Обнялись и разошлись. Славский пошёл к Железной Браме, Валентин направился в проивоположную сторону, к Краковскому Предместью. Стоял ещё тогда в Саксонском Саду павильон, позже снесённый, в котором прогуливающиеся находили охлаждающие напитки и лакомства. Хотя была уже поздняя пора, он сиял ещё светом и весёлое общество сновало вокруг него. Много особ выскользнуло из театра на прогулку, гомон и смех слышны были среди расставленных стульев, которые очерчивали большой круг. На стульях было полно нарядных дам, посередине множество господ, которые крутились около них, принося лимонад, оршад и сладости.

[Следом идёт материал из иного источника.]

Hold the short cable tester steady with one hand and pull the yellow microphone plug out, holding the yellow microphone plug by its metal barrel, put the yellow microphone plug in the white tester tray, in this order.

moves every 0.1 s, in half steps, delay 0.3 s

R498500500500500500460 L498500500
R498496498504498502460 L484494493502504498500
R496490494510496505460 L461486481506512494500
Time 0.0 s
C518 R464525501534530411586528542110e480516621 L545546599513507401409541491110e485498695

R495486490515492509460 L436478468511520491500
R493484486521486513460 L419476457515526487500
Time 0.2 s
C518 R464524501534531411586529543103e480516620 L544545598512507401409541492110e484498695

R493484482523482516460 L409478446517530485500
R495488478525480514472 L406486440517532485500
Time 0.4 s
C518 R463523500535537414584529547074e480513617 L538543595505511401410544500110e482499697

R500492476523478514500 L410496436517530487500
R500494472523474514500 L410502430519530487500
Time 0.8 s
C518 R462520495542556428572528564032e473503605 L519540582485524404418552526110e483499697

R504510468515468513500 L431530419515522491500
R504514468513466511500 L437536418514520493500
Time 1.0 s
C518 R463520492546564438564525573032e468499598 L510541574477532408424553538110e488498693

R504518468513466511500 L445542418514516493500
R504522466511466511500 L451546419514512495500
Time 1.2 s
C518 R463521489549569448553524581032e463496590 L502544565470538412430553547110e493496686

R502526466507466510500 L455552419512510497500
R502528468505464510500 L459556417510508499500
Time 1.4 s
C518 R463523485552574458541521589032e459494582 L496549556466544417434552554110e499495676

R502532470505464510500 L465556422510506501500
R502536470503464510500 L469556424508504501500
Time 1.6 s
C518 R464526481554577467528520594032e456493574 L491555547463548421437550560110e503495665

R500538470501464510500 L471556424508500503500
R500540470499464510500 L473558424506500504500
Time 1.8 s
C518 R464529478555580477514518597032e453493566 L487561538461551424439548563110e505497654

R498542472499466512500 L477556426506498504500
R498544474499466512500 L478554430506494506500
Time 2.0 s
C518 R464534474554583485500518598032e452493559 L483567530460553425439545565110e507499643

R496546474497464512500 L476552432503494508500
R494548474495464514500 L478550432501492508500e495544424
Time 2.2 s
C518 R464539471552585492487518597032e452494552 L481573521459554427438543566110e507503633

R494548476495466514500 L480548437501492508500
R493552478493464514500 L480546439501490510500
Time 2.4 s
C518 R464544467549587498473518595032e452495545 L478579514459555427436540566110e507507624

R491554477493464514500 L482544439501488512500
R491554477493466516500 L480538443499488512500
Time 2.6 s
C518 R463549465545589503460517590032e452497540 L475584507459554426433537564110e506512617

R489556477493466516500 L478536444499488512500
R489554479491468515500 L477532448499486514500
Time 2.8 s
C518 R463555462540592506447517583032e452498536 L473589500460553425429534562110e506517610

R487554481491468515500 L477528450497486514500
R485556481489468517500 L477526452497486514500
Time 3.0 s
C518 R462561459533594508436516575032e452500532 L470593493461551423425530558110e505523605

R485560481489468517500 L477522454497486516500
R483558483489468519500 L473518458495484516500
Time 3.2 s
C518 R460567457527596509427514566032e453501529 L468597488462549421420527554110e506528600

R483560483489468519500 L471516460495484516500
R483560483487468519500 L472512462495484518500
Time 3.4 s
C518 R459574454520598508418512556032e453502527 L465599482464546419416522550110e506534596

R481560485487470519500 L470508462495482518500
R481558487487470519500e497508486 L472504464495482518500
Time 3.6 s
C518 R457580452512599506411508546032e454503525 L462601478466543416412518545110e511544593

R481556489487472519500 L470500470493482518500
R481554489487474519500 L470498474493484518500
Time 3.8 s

Орбека, возвращаясь, должен был обогнуть этот круг, и немного зашёл в тёмную аллею. Между нею и последним стулом как раз оставалось столько свободного места, сколько было нужно для прохода одного. Валентин, не глядя перед собой, с опущенной головой проскальзывал по этому узкому перешейку, когда почувствовал, что кто-то слегка его тянет за рукав одежды. Удивлённый, он поднял голову и чуть не крикнул от ужаса, увидев перед собой прекрасную Миру, которая, улыбаясь ему, показывала рядом с ней свободное сиденье.
– Садись, пан, тут, садись, а то вон тот старый зануда займёт стул, а я его ненавижу.
– Вы меня узнали? – спросил, садясь, пойманный Валентин.
– Но кто бы прибывшего из деревни, хотя бы очень приличного человека, не узнал в Варшаве? – сказала, смеясь, красивая пани. – А потом, без лести, черты вашего лица с того времени, как видела вас играющим сонату Бетховена, ни на минуту не забылись.
– Ах, пани! – пробормотал смущённый Валентин.
– Это ах… полно значения, – прервала его женщина, – не правда ли? Это ах означает, что вы мне не верите, что считаете меня льстецом, tranchons le mot, кокеткой. Такою, наверное, обрисовали меня люди… А! Сначала злобные языки меня очень ранили, но со всяким, даже с ранами, свыкаешься.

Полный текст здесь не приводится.